Cependant, parmi son torrent d'imprécations plus passionnelles  qu'analytiques (mais c'est peut-être  en partie dû au format  tweet), l'avant-dernière remarque d'Alvaro Uribe Velez soulève involontairement un point intéressant qui pourrait donner lieu une interprétation bien plus machiavélique de la reconnaissance du conflit à travers la Ley de Victimas

"Guérilla et paramilitaires détruisent l'État de Droit, personne n'a légitimé les paramilitaires, pourquoi maintenant la guérilla ?" demande ainsi l'ex-président dans une relecture étrange de la déclaration de Santos, puisque celui-ci a reconnu le conflit armé en général et non la guérilla en particulier, ni n'a exclu explicitement les paramilitaires dudit conflit. Mais c'est précisément cette confusion qui souligne l'interprétation partiale qui pourrait découler du projet de loi de victimes. En effet, si pour Uribe, reconnaitre le conflit c'est uniquement légitimer la guérilla, ce à quoi n'auraient pas eu droit  les organisations paramilitaires, c'est parce que selon lui, il n'y a plus de paramilitaires depuis la démobilisation des AUC (Auto-défenses Unies de Colombie) dans le cadre de la loi Justice et Paix mise en place lors de sa présidence. Et même si tout le monde sait que l'activité paramilitaire est de nouveau en pleine croissance depuis quelques années, les anciennes organisations membres des AUC étant partiellement  réapparues sous de nouveaux noms, comme les Aguilas Negras ou les Rastrojos, la dénomination officielle à leur encontre à changé et l'on n'entend désormais plus parler de paramilitaires mais de "bandes émergentes", ou de Bacrim, (comme Bandes criminelles), un euphémisme qui renvoie de fait plus à la délinquance commune qu'à la participation au conflit armé.

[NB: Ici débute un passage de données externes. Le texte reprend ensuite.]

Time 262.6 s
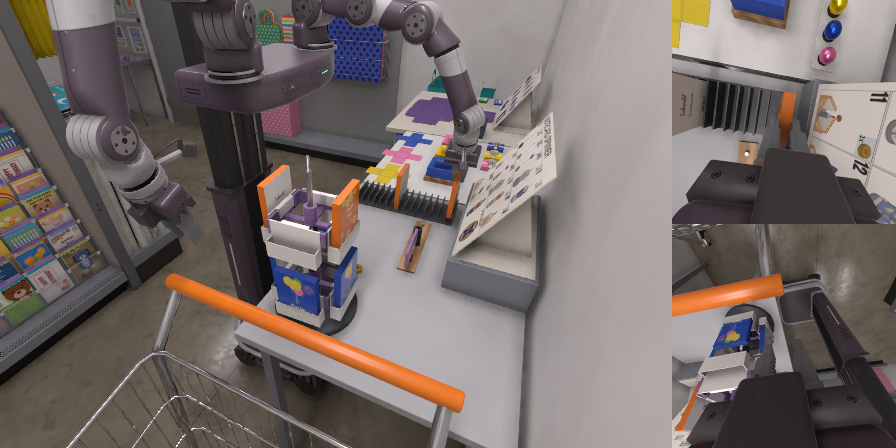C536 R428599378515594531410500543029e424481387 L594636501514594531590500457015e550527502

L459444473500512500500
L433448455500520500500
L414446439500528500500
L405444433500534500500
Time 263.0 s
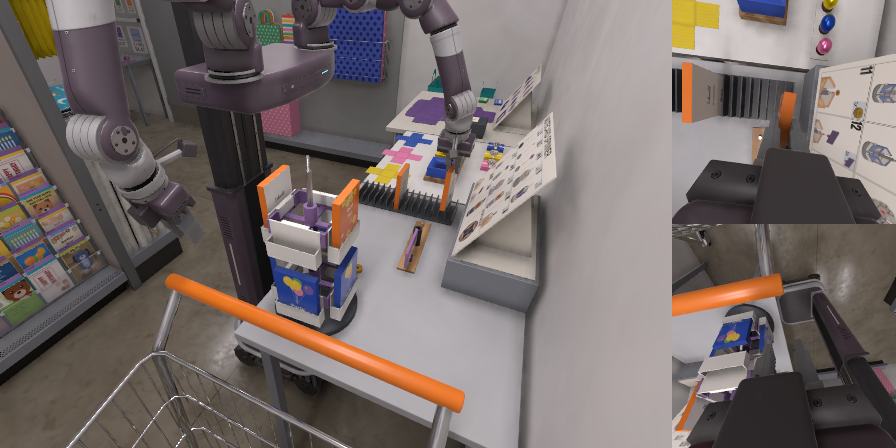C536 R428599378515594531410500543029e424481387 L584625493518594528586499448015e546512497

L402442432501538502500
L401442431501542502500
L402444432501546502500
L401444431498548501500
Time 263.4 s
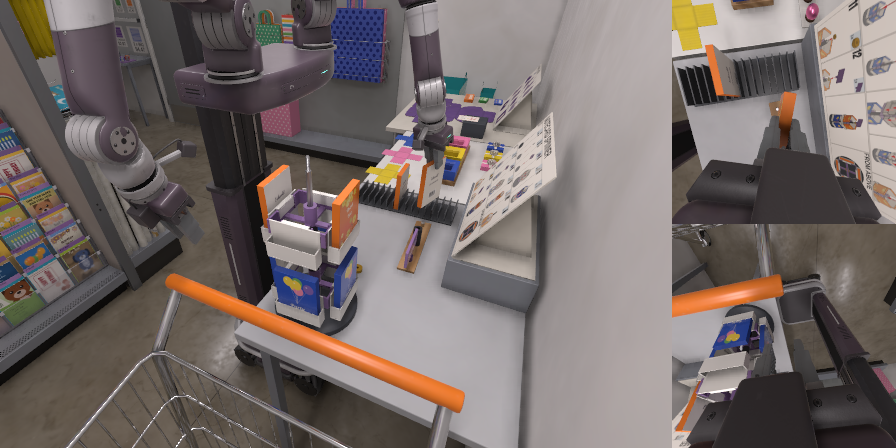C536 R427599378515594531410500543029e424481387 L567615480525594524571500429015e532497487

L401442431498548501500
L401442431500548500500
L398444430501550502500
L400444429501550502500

Bogotá, le 14 décembre 2010. Pochoir de DJ LU.  Photo : D. Fellous/Libre arbitre

Est ainsi ouverte la possibilité d'exclure du champ d'application de la loi les victimes des dites Bacrim, considérant qu'elles ne sont pas victimes d'une des parties du conflit mais de simples criminels de droit commun. Schématiquement, on garantirait ainsi l'indemnisation aux grands propriétaires terriens rackettés par la guérilla, tandis que le paysan chassé de sa terre par une "bande émergente" au service du même grand propriétaire se verrait gratifié d'un aimable que pena (désolé...) par la commission d'attribution. Un loi de victimes à deux vitesses, d'une certaine façon. Cette manœuvre aurait aussi pour effet de faire mécaniquement diminuer le nombre total des victimes annuelles du conflit et d'augmenter le pourcentage attribué aux FARC, puisque les statistiques officielles n'y incluraient pas les violations aux Droits de l'Homme causés par les paramilitaires, alors que celles-ci représentent plus de la moitié des cas recensés par les ONG indépendantes.

Il ne s'agit pas de condamner par avance une manipulation qui n'a pas encore eu lieu, ni d'attribuer au président Santos des intentions qu'il ne possède sans doute pas, mais simplement d'attirer l'attention sur le risques éventuels de glissement d'une reconnaissance du conflit à une négation du statut de victimes pour une partie d'entre elles afin de maintenir la vigilance sur ce thème et de s'assurer que la Ley de Victimas ne soit pas détournée de son objectif premier.